Vehicle-to-grid (V2G) charging is another avenue being explored, where the batteries from the EVs are used to feed the grid during peak hours, with the vehicles being recharged during non-peak hours. V2G simultaneously lowers grid operating costs while minimizing the need for capital expenditures. V2G allows EVs to charge during the day from renewable energy sources, such as solar, and then feed that power back to the grid during the evening.
V2G is already being tested in Denmark through cooperation with Nissan. Nissan has also implemented V2G much closer to home by allowing EV drivers to discharge power from their EVs to pay for parking in its Nissan Pavilion exhibition space. The Johan Cruijff Arena in Amsterdam has two-way charging stations that not only power the stadium during the games but are also timed so that the vehicles are recharged and ready to return home at the end of the game.
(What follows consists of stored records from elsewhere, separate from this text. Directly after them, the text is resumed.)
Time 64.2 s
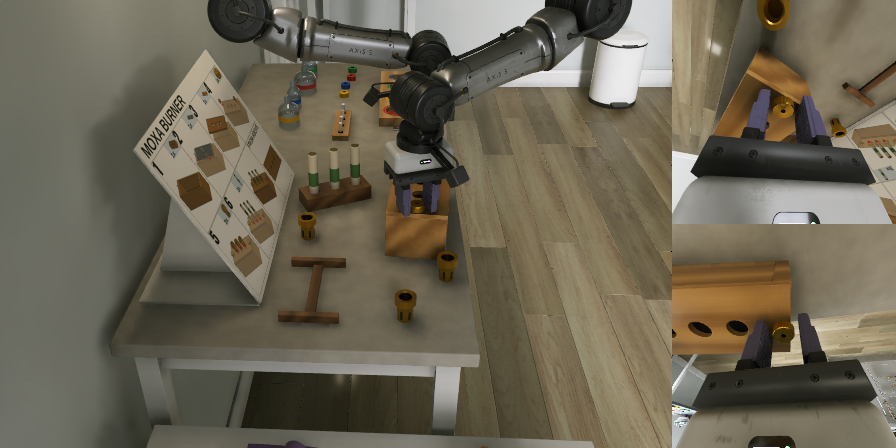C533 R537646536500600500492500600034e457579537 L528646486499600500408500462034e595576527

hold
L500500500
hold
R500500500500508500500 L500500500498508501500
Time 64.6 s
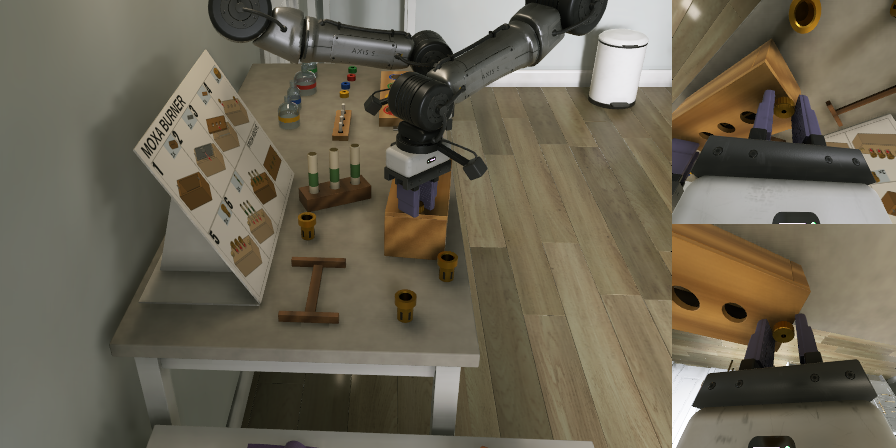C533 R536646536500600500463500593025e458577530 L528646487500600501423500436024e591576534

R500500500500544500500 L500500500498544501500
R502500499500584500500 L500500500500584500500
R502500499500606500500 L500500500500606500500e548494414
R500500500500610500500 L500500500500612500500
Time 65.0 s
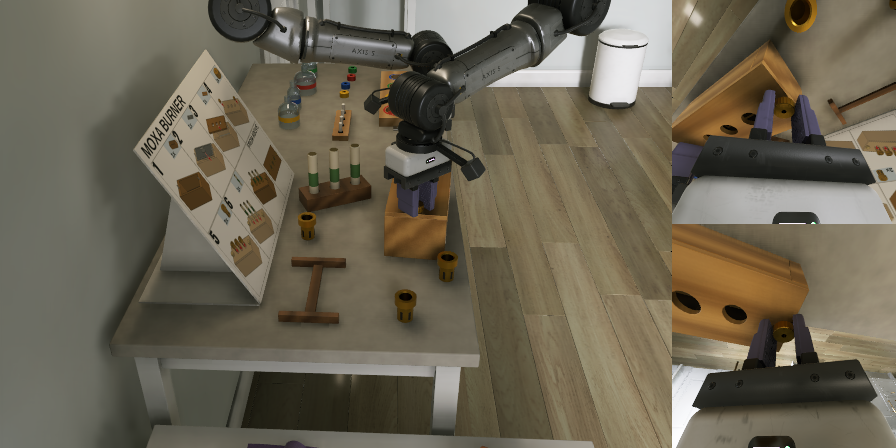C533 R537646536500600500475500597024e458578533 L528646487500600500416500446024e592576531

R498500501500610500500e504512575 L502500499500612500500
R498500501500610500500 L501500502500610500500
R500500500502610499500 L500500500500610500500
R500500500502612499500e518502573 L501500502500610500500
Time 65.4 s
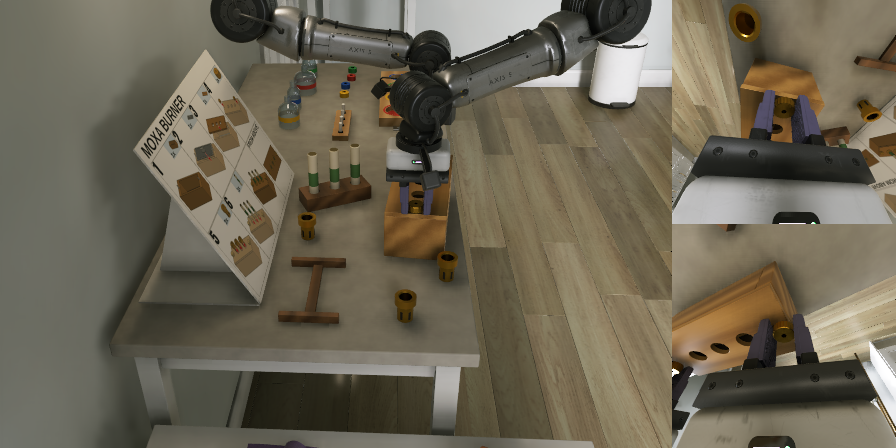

V2G power can be redirected further, with fleet vehicles providing power to the corporate site, reducing the need for grid power altogether. V2G does require compliance with ISO 15118, an international standard defining the V2G communication interface for bidirectional charging and discharging of electric vehicles.
Over time, e-Mobility operators and service providers, driven by public demand and governmental legislation, will embrace these trends. As the industry continues to adopt the changes to come, they, the public, the environment, and governments all stand to gain.